В этом и заключается не столько терминологическое различие, сколько смысловая дифференциация двух суверенитетов – для внутреннего и внешнего применения.

Тема государственного суверенитета стала главной в речи Путина. Фото: kremlin.ru
Тема государственного суверенитета стала главной в речи Путина. Фото: kremlin.ru

А теперь обратимся к, пожалуй, самому принципиальному моменту речи В. Путина. «Что такое государственный суверенитет, о котором здесь говорили? Это, прежде всего, вопрос свободы, свободного выбора своей судьбы для каждого человека, для народа, для государства». Удивительно, но рассуждая о мире, в котором «вместо коллективной работы будет главенствовать эгоизм, будет все больше диктата и все меньше равноправия, меньше реальной демократии и свободы, вместо по-настоящему независимых государств будет множиться число фактических протекторатов, управляемых извне территорий», президент подменил вестфальское – единственно приемлемое для международных отношений – прочтение суверенитета боденовским, описывающим исключительно внутриполитические реалии.

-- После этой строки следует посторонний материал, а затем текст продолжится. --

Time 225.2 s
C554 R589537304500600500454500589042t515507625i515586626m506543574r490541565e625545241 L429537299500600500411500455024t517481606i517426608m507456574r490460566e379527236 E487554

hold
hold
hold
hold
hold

Характеризуя современное и будущее мироустройство, Путин задействовал категории свободы и свободного выбора судьбы. Другими словами, для описания кантовского «притянул» фейербаховское. Означает ли это серьезную ошибку кремлевских (или мидовских) спичрайтеров? Или же является неожиданной интеллектуальной инвестицией в уже, казалось бы, списанную за ненадобностью идеологему суверенной демократии? Право, ответ не столь очевиден. Особенно в обстоятельствах, когда антиамериканская, антизападная, а теперь и антиукраинская риторика забивает истинно кантовское понимание публичности, положенное в основу его просвещенческого республиканизма.